SPS: Space Postal Service is an indie casual simulation adventure game set in a compact hand-drawn 2.5D universe where players take on the role of a space mail carrier. The core premise revolves around delivering packages across planets that orbit a central sun with realistic gravitational effects, all while managing limited fuel and interacting with local residents.
Gameplay
The main loop centers on accepting deliveries, plotting a course through the solar system, and completing handoffs at specific locations. Each planet features its own pull and orbital path, requiring careful navigation to avoid drifting off course or running out of fuel. Players pilot a ship between destinations, landing or approaching drop points to hand over mail. Fuel management adds tension, as depletion strands the ship and requires a call to the space tug for rescue.
Exploration forms a key part of the experience. The single current system contains three planets, each hosting multiple locations where inhabitants wait for their mail. Conversations with these characters reveal personal details and background stories. Collecting postage stamps serves as a secondary activity, with players filling a notebook by completing successful deliveries. Reading outgoing mail is possible but discouraged in the game's framing, adding a light layer of choice to each interaction.
Game Modes
The game operates as a single-player delivery simulation focused on sequential jobs within the established solar system. No separate competitive or cooperative modes exist at this stage. The primary activity combines route planning, timed navigation under gravity constraints, and optional character interactions at each stop. Progress ties directly to earnings from deliveries and stamp collection, encouraging repeated visits to the same planets for new jobs and conversations.
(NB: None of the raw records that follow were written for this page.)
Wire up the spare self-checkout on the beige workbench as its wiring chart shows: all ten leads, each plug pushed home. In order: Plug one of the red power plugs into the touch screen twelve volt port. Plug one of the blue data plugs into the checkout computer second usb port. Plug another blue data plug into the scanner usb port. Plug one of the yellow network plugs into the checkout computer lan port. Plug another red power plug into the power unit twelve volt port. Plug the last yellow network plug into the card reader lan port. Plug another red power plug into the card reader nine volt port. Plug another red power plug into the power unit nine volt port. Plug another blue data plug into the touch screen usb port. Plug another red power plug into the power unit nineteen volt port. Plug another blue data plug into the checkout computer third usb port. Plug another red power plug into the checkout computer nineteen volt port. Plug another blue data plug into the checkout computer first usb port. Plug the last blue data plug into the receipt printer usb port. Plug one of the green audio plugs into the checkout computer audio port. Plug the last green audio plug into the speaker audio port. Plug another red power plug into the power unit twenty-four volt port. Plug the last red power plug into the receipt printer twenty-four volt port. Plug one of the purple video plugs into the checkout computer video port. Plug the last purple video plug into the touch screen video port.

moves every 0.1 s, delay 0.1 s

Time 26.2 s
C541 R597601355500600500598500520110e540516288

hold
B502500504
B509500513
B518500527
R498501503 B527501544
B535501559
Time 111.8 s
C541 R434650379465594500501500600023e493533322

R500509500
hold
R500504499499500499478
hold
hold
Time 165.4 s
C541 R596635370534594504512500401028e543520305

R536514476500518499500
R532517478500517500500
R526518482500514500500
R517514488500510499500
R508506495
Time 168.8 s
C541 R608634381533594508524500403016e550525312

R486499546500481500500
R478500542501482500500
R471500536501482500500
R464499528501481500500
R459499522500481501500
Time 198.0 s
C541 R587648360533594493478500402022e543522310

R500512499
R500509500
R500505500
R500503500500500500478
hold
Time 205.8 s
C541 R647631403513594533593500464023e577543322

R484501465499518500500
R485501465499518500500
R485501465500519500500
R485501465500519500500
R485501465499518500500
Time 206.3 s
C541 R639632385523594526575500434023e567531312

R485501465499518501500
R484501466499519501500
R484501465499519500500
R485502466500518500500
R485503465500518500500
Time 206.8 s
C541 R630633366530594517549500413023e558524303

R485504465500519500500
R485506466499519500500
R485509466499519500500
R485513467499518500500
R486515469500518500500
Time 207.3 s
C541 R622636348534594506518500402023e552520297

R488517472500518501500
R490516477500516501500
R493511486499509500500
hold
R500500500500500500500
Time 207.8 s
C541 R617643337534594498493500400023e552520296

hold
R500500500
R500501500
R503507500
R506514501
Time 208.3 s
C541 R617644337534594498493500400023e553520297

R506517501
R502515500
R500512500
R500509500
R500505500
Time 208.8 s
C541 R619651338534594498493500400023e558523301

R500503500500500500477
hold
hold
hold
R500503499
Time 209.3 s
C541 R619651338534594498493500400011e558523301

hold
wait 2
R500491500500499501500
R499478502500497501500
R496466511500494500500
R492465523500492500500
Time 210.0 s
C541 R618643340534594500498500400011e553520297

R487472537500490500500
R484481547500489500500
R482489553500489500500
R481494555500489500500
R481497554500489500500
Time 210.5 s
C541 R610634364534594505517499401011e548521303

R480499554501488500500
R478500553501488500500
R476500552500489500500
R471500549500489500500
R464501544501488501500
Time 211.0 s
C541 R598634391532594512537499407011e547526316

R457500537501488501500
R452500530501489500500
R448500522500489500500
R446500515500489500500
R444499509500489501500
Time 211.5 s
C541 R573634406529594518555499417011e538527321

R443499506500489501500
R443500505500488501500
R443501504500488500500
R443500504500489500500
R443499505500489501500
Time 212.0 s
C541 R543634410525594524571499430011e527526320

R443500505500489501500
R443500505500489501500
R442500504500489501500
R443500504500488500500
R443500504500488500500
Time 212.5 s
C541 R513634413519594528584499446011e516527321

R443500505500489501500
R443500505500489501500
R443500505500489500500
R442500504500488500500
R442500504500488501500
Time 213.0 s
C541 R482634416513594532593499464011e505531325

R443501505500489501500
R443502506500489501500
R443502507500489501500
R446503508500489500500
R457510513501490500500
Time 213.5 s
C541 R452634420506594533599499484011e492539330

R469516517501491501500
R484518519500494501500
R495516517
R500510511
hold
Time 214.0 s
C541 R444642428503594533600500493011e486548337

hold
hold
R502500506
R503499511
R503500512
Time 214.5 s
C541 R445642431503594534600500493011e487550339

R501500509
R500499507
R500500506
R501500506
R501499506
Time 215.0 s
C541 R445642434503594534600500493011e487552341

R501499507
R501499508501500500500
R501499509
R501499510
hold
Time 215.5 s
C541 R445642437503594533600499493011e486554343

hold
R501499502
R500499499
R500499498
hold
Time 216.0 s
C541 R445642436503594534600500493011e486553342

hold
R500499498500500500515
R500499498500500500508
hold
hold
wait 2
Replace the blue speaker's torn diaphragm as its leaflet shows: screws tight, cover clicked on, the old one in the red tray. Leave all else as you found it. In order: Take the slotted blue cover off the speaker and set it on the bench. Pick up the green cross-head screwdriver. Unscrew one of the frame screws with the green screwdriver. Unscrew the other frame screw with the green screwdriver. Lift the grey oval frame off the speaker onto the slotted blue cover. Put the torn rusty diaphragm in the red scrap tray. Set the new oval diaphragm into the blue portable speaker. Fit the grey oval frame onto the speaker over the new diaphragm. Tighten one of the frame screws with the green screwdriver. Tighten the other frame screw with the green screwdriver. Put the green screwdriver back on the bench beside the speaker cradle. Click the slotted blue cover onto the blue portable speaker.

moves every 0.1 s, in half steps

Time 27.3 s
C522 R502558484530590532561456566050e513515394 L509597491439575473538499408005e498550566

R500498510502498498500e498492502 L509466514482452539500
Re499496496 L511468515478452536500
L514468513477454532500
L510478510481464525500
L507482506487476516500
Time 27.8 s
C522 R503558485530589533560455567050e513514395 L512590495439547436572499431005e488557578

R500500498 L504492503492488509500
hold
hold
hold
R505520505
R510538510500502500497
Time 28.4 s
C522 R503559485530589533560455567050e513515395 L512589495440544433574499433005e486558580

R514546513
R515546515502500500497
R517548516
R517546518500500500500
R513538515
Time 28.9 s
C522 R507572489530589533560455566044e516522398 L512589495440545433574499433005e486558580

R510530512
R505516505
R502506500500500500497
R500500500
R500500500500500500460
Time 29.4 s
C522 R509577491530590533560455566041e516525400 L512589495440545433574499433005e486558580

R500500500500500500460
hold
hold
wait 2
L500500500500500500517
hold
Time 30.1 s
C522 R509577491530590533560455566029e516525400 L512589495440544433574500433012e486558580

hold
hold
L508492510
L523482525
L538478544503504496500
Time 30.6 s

Future plans include expansion through warp gates to additional systems, but the current build remains limited to the initial three-planet setup. This keeps the focus on mastering orbital mechanics and efficient routing rather than branching into unrelated activities.
Exploration and Progression
Planetary orbits and gravity create a dynamic flying model that rewards planning and quick adjustments. Players learn to account for momentum when traveling between worlds, turning simple point-to-point trips into exercises in trajectory control. Locations on each planet vary in accessibility, with some requiring precise approaches due to orbital positioning.
Earnings from deliveries fund continued operations, while stamps provide a collectible goal that tracks overall progress. Character dialogue expands with repeated deliveries, offering more context about the universe without altering core mechanics. The hand-drawn art style emphasizes the small, quirky scale of each world and its residents.
Is It Worth Playing?
This title suits players who enjoy relaxed space simulation with light adventure elements and a focus on routine tasks. The gravitational navigation and fuel limits provide steady engagement without high-stakes combat or complex systems. Development remains ongoing, with the current version offering a contained experience built around one solar system and its inhabitants.
Those drawn to casual exploration and incremental collection will find consistent appeal in the delivery loop and stamp notebook. The absence of multiplayer or additional modes keeps the scope narrow, making it a straightforward choice for short sessions or methodical playthroughs. Continued updates may expand the universe, but the existing content already delivers a complete, self-contained postal service simulation.